Ara kuliah jurusan kedokteran di Universitas Indonesia sambil menunggu waktu wisuda Ara mencari rumah sakit untuk tempat ia bekerja, semenjak kuliah ia tidak tinggal di rumah tetapi  melainkan di pondok pesantren milik teman bunda dan ayahnya karena ia sengaja memilih untuk jauh dari keluarganya sebab Ara ingin belajar mandiri dan ia sudah bertekad untuk fokus pada pendidikannya lebih dulu sampai ia benar-benar menjadi seorang dokter  spesialis anak.

Bertanya tentang sahabatnya hanya Dinda yang saat ini satu kampus dengannya kedua sahabat mereka berada di kampus lain namun tetap berada tidak jauh dari Jakarta, tapi bukan berarti Ara dan Dinda tidak memiliki teman dekat lagi justru salah mereka berdua bertambah banyak teman dan sahabat meskipun tidak sedekat Dina dan juga Kia. Soal Kia berita yang paling mengejutkan bahwa sahabatnya itu sudah menjadi kakak iparnya saat ini dan sudah mempunyai satu anak balita masih berumur sekitar 3 bulan, Yah karena tiga tahun lalu tepatnya saat ia dan Kia sama sama lulus kuliah S1 sahabat Ara itu dilamar oleh Althaf abang dari Ara sendiri dan akhirnya mereka menikah.

"Re aku telfon bunda dulu ya" ujar Ara pada salah satu teman barunya yang bernama Renata.

"Oke Ra"

Semenjak tinggal dipesantren Ara juga mengubah cara bicaranya dari gue-lo menjadi aku-kamu Karena bundanya yang melarangnya berbicara seperti itu lagi, memang sih awalnya ia berfikir sedikit aneh namun kata Dinda nanti juga terbiasa, sikapnya juga sudah sangat berubah menjadi lebih kalem lagi dan sopan begitupun dengan Dinda mungkin karena faktor lingkungan membuat mereka berubah.

"Assalamualaikum bunda"

"Waalaikumussalam sayang apa kabar Ra"

"Alhamdulillah baik. Ayah sama bunda gimana kabarnya? Abang juga sama yang lain juga apa kabar?" tanyanya pada sang bunda diseberang telfon.

"Kami semua baik Alhamdulillah, terus  kamu gimana nak? Wisuda Ara jadi kapan?"

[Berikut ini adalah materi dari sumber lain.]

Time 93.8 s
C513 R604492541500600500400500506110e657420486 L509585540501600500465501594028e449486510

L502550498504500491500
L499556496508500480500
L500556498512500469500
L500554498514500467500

"InsyaAllah sebulan lagi bunda Ara juga nanti mau cari RS di deket pesantren aja deh buat koas nya doain lancar aja"ujarnya.

"Pasti sayang bunda selalu doain kamu sama semuanya juga"

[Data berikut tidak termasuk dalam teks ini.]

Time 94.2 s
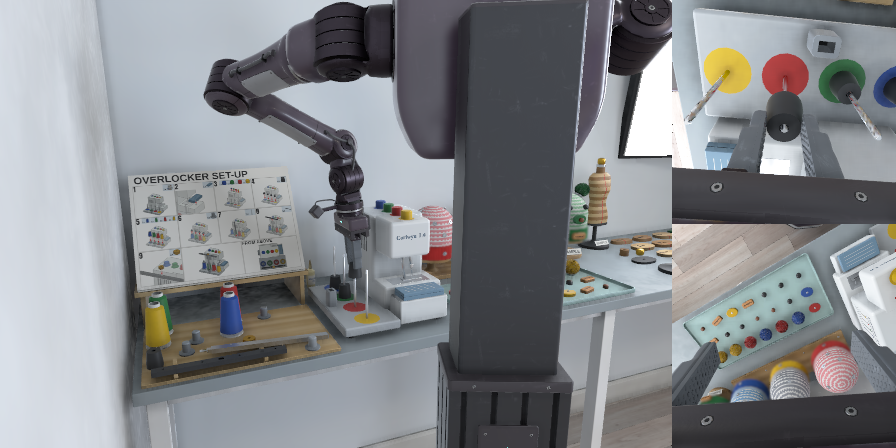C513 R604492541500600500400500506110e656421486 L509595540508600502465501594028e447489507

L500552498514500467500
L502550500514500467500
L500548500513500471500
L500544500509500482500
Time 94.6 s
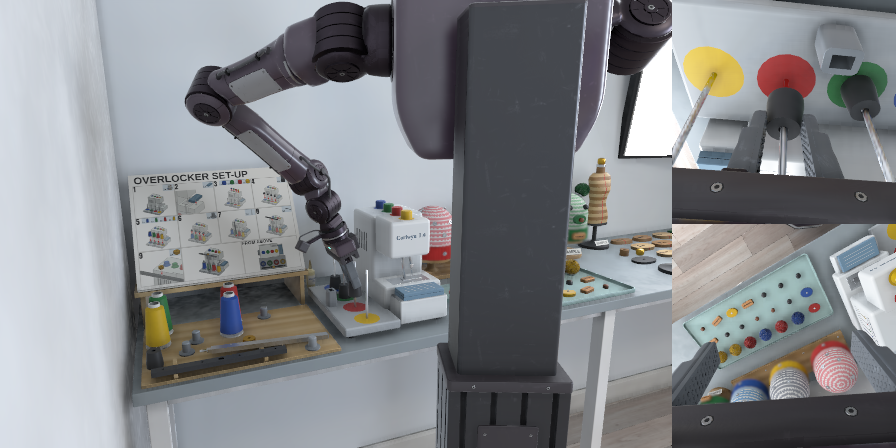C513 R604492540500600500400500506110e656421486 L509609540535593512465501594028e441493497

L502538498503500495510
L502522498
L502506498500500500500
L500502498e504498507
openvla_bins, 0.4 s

"Cepet pulang juga Syafiya udah kangen sama Auntinya katanya" Suara abangnya terdengar dari seberang telepon.

"Iya Abang ish kebiasaan deh muncul tiba-tiba suaranya kek hantu aja"

"Enak aja dibilang hantu bun anaknya tuh"

"Adek kamu loh bang"

"Gak ngerasa Althaf punya adek kayak dia"

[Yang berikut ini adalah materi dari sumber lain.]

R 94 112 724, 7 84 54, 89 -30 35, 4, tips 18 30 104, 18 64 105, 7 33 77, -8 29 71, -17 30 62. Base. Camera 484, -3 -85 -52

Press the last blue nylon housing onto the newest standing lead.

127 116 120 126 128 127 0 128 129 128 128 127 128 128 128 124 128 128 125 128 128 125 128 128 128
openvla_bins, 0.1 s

"Dih jahat banget awas aja kalo gak ada Ara juga mungkin abang gak ketemu kak Kia" ujarnya dengan nada mengejek abangnya membuat sang abang berdecak kesal dibalik telepon, sekarang Ara memanggil sahabatnya yang tak lain adalah kia ditambah dengan embel embel 'kak' karena kata abangnya biar lebih sopan sama kakak iparnya dan ia hanya menuruti kemauan abangnya saja toh ada benarnya juga. Fikirnya.